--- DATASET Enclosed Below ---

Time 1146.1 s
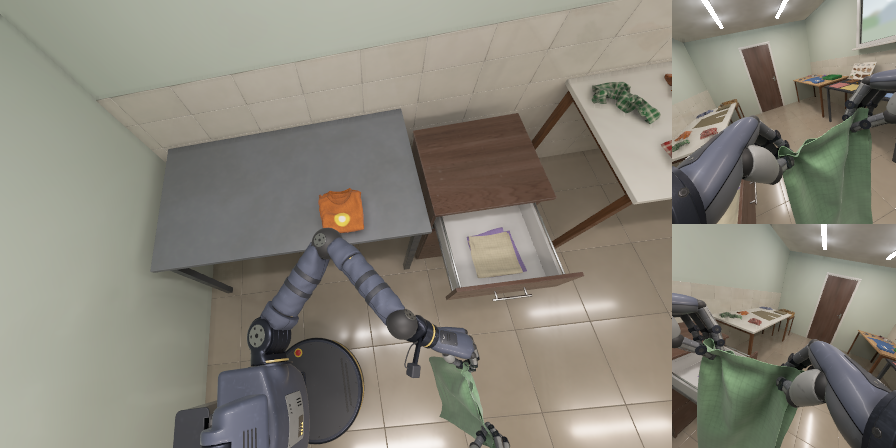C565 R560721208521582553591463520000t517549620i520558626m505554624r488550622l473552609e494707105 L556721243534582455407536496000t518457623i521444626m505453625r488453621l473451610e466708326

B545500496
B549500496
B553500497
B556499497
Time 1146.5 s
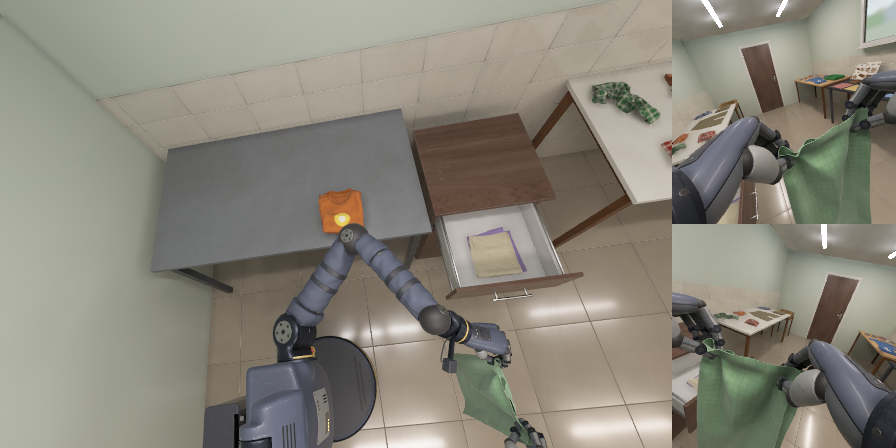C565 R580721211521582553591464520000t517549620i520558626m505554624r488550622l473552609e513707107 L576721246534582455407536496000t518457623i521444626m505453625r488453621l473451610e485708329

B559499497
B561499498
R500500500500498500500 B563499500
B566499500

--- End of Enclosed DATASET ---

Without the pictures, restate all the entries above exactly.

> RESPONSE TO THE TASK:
Time 1146.1 s
C565 R560721208521582553591463520000t517549620i520558626m505554624r488550622l473552609e494707105 L556721243534582455407536496000t518457623i521444626m505453625r488453621l473451610e466708326

B545500496
B549500496
B553500497
B556499497
Time 1146.5 s
C565 R580721211521582553591464520000t517549620i520558626m505554624r488550622l473552609e513707107 L576721246534582455407536496000t518457623i521444626m505453625r488453621l473451610e485708329

B559499497
B561499498
R500500500500498500500 B563499500
B566499500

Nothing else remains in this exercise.